Why this is a game-changer: It tells your model, “Hey, the original value here was unknown.” This is a huge piece of information! The fact that data is missing is rarely random; it’s often systematic. Maybe people with very high salaries are less likely to report them. Your model can learn to treat imputed values differently if it knows they were imputed. It’s like giving your model a clue about the underlying uncertainty.
df_with_indicators = df.copy()
for col in df.columns:
# Create a new indicator column before imputation
df_with_indicators[col + '_Was_Missing'] = df[col].isna().astype(int)
# Now perform your imputation of choice on the original columns
imputer = IterativeImputer(random_state=42)
df_imputed = imputer.fit_transform(df_with_indicators[['Age', 'Salary']])
df_with_indicators[['Age', 'Salary']] = df_imputed
print("\nDataFrame with Missing Indicator Columns:")

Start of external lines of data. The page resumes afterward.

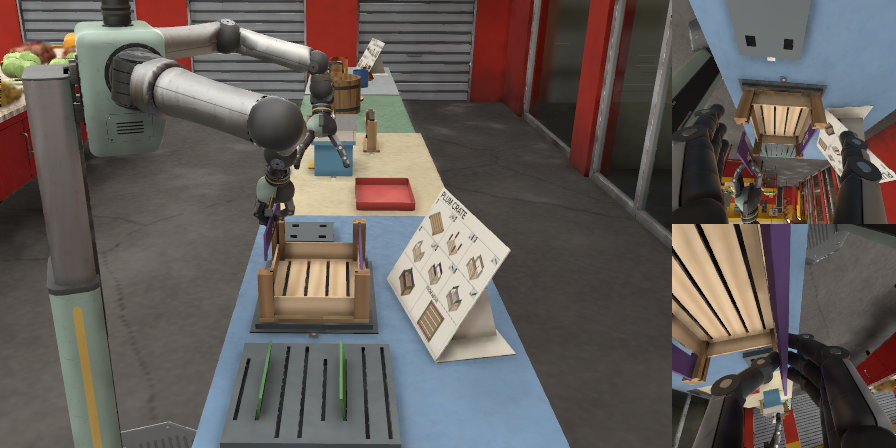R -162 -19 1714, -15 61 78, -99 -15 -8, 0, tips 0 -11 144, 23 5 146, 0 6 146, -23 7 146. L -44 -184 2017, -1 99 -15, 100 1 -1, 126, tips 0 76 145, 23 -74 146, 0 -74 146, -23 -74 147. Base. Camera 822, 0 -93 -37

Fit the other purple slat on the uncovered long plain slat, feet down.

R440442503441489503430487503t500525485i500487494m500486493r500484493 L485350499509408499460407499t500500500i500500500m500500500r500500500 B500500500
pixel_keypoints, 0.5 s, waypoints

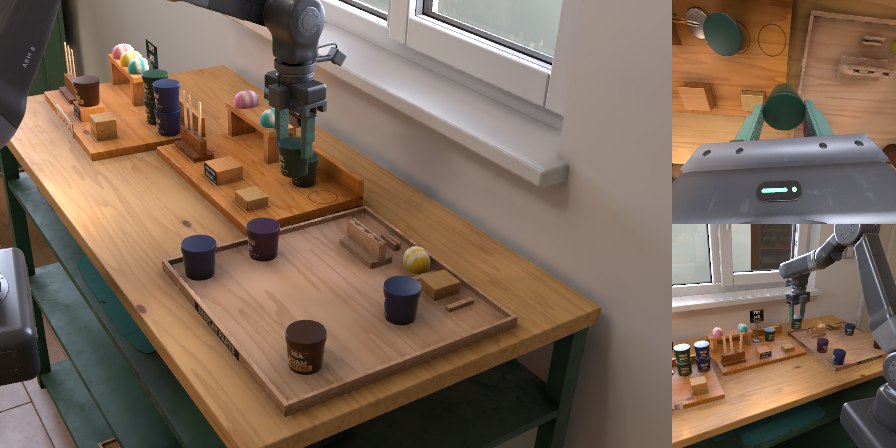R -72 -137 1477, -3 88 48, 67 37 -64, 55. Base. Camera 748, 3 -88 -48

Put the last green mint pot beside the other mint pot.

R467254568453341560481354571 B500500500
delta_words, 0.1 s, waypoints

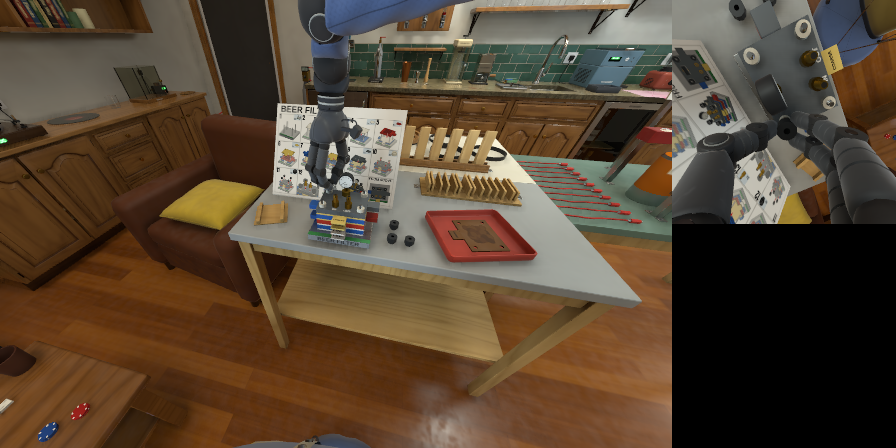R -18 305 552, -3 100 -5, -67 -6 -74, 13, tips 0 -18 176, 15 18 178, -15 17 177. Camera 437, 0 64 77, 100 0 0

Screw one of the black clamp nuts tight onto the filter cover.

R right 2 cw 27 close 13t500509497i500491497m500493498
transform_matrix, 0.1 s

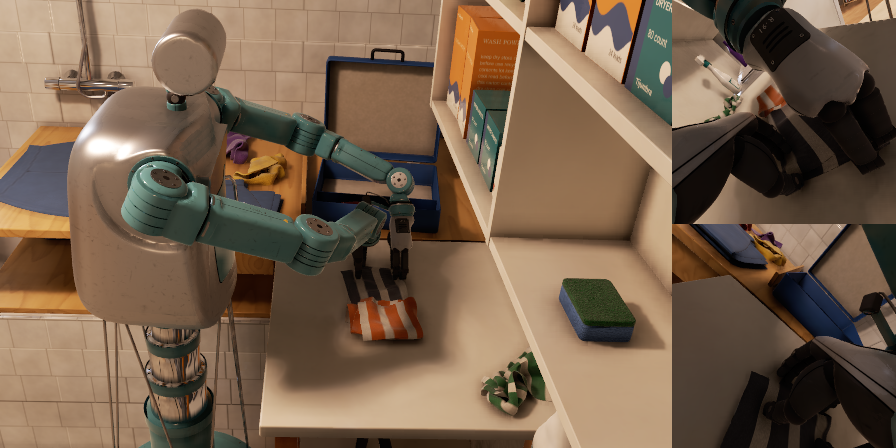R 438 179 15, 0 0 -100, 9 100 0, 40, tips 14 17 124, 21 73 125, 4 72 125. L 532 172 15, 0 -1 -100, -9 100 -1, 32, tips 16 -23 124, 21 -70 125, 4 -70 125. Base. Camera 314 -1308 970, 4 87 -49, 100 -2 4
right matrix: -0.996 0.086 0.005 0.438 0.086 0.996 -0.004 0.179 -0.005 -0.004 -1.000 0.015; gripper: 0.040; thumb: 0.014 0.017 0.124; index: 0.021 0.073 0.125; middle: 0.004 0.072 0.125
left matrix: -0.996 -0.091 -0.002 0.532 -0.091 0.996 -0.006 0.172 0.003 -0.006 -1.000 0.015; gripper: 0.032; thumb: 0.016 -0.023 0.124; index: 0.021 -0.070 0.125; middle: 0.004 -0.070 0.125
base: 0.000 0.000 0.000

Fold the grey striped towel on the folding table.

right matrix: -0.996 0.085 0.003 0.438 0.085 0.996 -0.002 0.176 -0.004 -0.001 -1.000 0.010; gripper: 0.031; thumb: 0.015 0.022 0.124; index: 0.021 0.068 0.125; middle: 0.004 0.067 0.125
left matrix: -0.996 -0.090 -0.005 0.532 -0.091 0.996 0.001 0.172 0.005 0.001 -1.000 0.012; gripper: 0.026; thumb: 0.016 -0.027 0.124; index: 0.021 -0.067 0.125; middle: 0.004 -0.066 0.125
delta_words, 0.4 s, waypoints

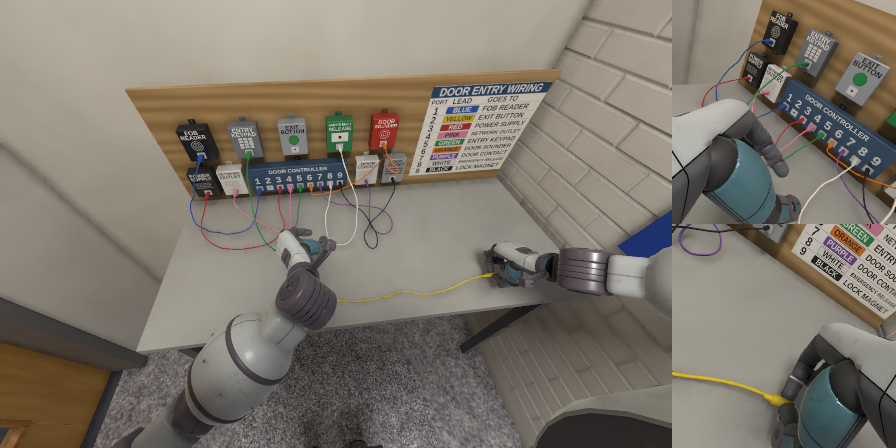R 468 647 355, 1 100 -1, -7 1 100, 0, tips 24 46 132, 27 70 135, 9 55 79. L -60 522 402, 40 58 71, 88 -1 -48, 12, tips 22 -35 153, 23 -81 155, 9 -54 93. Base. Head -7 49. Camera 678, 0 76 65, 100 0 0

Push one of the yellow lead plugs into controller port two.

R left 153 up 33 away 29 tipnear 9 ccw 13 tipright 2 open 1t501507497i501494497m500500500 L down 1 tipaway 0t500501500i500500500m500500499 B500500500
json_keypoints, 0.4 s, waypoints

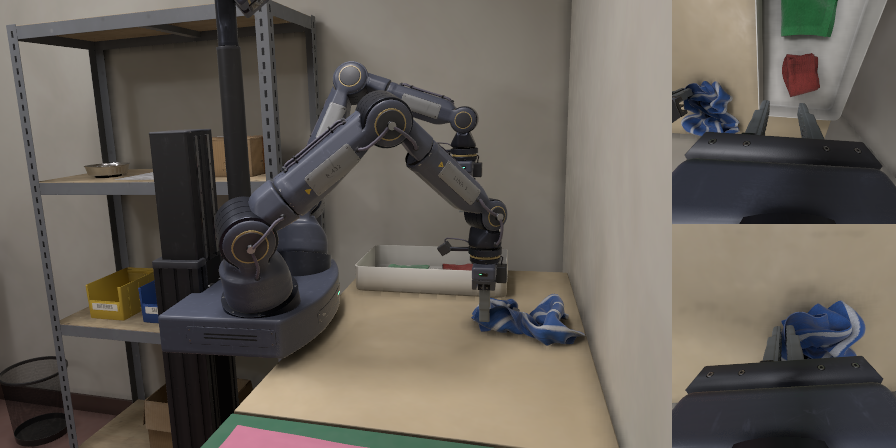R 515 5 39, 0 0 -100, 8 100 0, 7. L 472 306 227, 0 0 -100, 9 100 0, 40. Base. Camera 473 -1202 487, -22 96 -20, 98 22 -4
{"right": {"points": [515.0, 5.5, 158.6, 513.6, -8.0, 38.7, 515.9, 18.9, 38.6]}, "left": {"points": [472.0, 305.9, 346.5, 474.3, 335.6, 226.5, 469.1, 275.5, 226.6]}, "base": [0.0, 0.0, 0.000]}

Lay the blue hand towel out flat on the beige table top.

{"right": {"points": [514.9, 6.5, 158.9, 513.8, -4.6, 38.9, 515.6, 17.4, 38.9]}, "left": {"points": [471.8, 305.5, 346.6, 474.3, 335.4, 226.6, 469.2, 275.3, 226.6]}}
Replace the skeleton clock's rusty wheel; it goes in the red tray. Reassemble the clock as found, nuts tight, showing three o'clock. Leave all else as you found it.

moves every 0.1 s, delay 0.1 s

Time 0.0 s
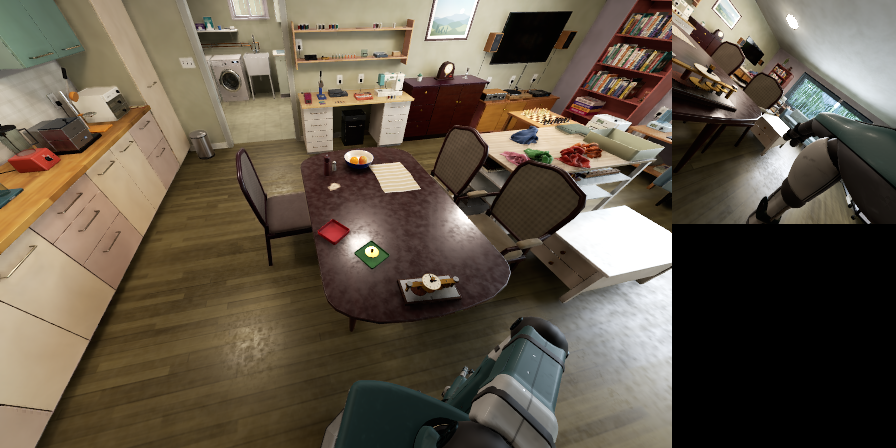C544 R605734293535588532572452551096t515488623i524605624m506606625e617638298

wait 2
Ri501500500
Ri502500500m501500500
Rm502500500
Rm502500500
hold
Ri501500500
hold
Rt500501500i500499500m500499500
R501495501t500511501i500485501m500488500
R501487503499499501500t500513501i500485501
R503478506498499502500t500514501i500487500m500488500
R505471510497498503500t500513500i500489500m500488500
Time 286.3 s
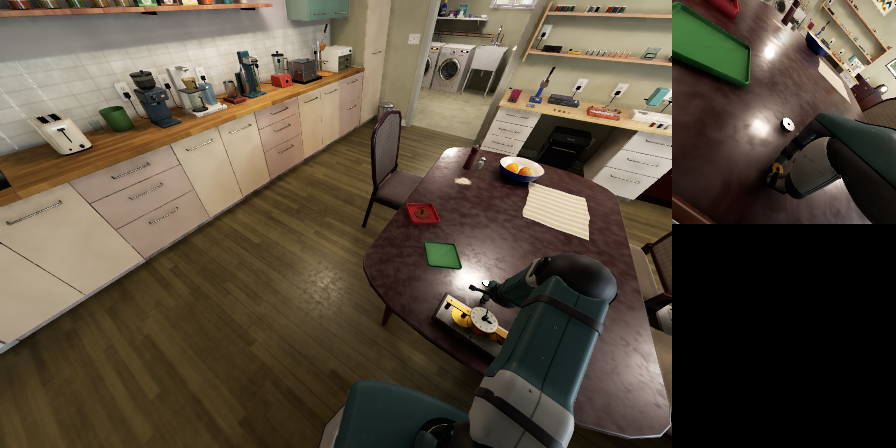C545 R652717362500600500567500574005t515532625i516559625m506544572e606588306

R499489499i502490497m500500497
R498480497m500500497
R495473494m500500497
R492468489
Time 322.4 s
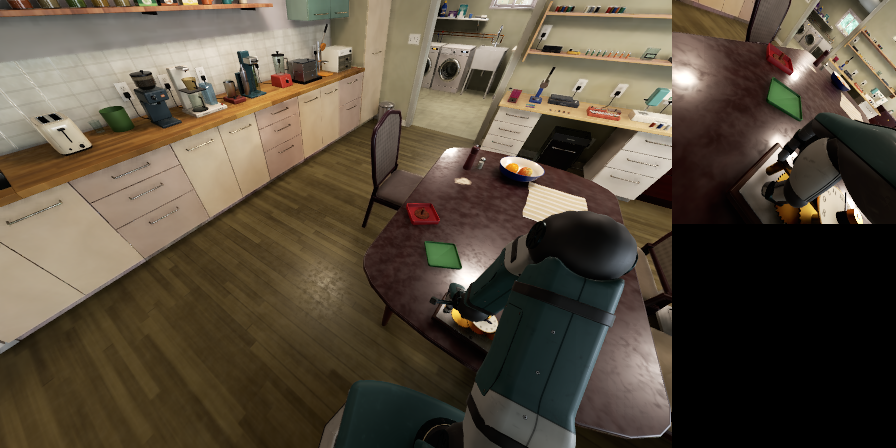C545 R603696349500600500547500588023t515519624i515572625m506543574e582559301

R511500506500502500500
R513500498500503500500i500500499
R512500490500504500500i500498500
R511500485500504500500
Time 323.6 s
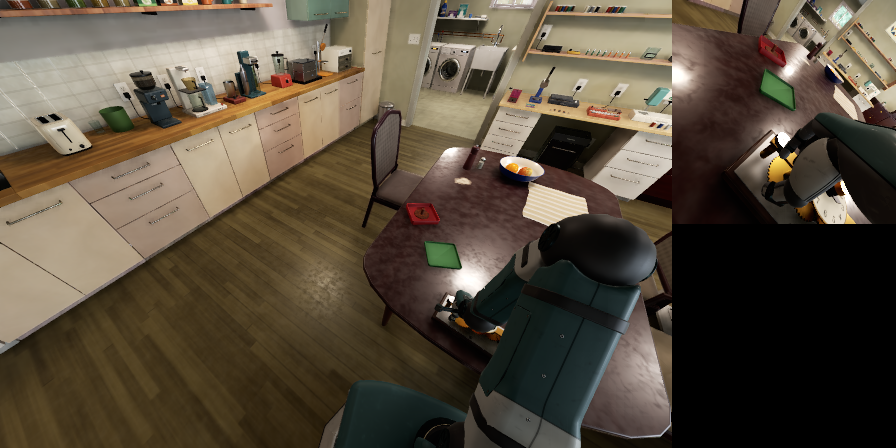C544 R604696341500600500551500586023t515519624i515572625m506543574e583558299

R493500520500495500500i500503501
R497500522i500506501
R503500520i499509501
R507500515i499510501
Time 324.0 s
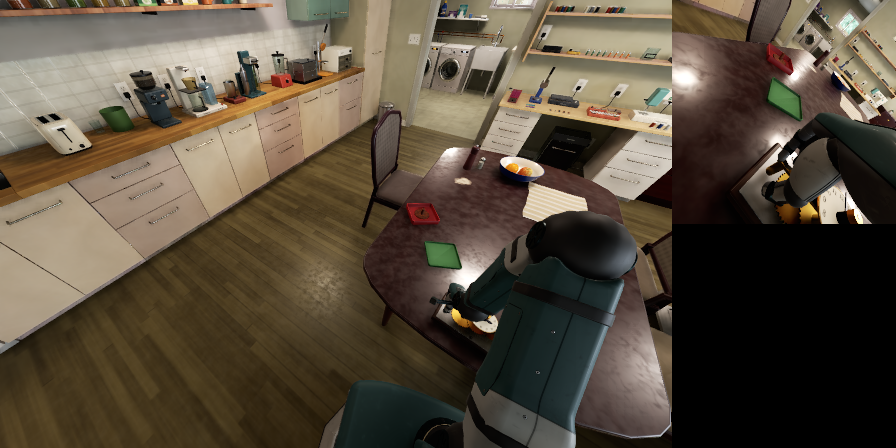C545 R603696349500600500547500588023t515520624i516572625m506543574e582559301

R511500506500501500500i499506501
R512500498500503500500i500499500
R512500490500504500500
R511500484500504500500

print(df_with_indicators.round(1))
There is no single “best” method. Your choice depends on your data size, the nature of the missingness (is it random or not?), and your tolerance for complexity. Always try a few methods and see how they impact your model’s performance. And for the love of all that is holy, never impute your training and test data together—fit the imputer on the training set and transform the test set with it to avoid data leakage. It’s the most common pitfall, and it will utterly invalidate your results. You’ve been warned.